Ou seja: na impossibilidade de colocar números no ranking de inovação, as empresas foras classificadas em função do élan que possuem. Dificilmente a melhor forma d emedir inovação.
O investimento em I&D
Este é um aspecto mais difícil de avaliar. Comparando com a VW com a Tesla, chegamos à conclusão que o orçamento da Tesla é cerca de 5% do da VW. Em parte isto deve-se ao tamanho das empresas. A Tesla tem cerca de 5% dos empregados da VW e um alcance das operações mais pequeno. Além disso, a VW está distribuída também no negócio das partes, tem divisões de serviços, logística, etc.
Além disso, a VW provavelmente terá uma forma diferente de qualificar os orçamentos, mais em linha com o de outras empresas alemãs (das que conheci). As empresas alemãs têm o hábito de considerar uma despesa de I&D tudo o que esteja tangencialmente relacionado com tal. Um novo equipamento, mesmo que já em tamanho industrial, será pago desse orçamento. O mesmo para todos os custos com ele relacionado (instalação, teste, início de funções, avaliação, manutenção, etc). O mesmo se pode dizer para actividades de debottlenecking, troubleshooting, (lamento mas não conheço termos portugueses) ou simples melhorias incrementais nos seus processos ou sistemas.
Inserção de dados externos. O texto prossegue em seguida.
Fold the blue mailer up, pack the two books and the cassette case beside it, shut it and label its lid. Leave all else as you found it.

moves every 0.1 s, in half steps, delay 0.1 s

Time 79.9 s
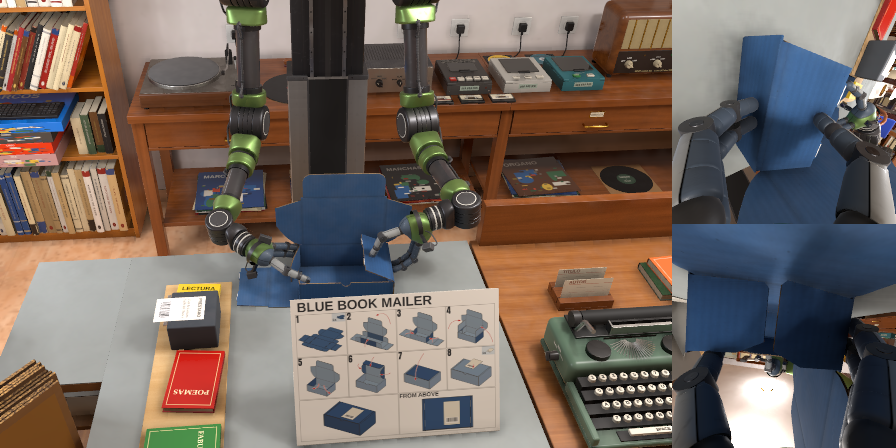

Outras empresas poderão não o fazer. Conheci empresas (especialmente americanas) que preferiam colocar qualquer investimento acima de um determinado valor (por exemplo, 200 mil dólares) na categoria de "investimentos", mesmo quando destinado a I&D. Isso automaticamente baixa o valor investido em I&D. Se a Tesla usar esta prática (e creio que a usa, olhando para o seu orçamento de I&D - baixíssimo), isto ajuda a explicar a sua diferença para a VW. Algumas outras empresas fazem outsourcing da investigação, decidindo quais as áreas interessantes e escolhendo parceiros. Isso transfere o investimento em I&D, que é indirecto, para categorias como "parcerias" ou "serviços".
Por outro lado, o investimento da VW em I&D é de 11,6% das suas receitas (12.3 mil milhões a dividir por 105,651 mil milhões), enquanto que o da Tesla é de 17,7%. O da Apple, no entanto, é de apenas 3,5%, o que pode ser resultado de receitas elevadíssimas ou de outras práticas de contabilidade financeira.
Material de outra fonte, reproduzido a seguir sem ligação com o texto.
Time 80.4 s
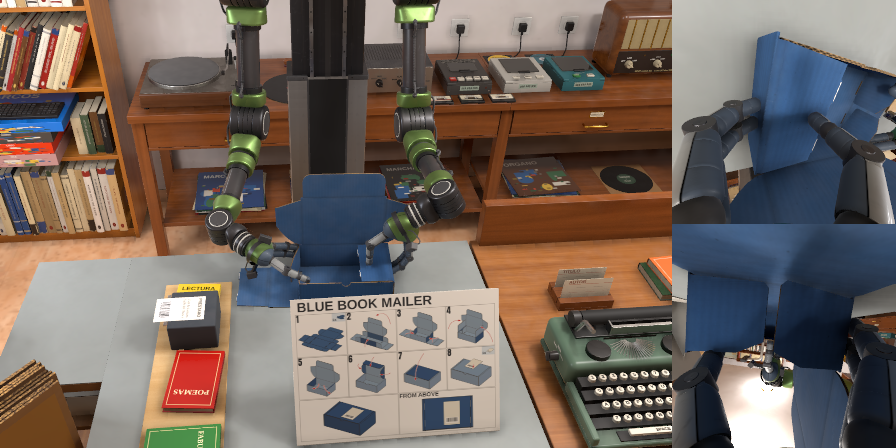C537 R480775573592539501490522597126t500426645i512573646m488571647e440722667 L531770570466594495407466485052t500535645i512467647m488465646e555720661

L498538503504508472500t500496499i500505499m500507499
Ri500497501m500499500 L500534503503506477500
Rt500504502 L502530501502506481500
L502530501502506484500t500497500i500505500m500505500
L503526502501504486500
Eu não concluo nada de diferente de todos os gurus que decidem que não existe relação entre orçamento de I&D e inovação (por outro lado não sou nenhum guru nem aspiro a sê-lo). Só que olho para os valores de forma crítica. A VW ou a Microsoft são empresas líderes nas suas indústrias e que têm sabido reinventar-se constantemente, mesmo quando enfrentam revezes graves. Uma Tesla já poderá ser muito inovadora, mas não sei se existirá daqui por 10 anos (prevê ter quase todos os seus lucros para lá de 2020).
Quando se tenta avaliar inovação, convém, antes de tudo, olhar para tendências históricas e descobrir aquilo que foi feito de forma correcta no passado e tentar adaptar tais lições ao presente. A gestão eficaz não muda só porque a tecnologia muda. No entanto, para quem quer vender um livro, o mais importante são os próximos 50 minutos mais 10 minutos para perguntas.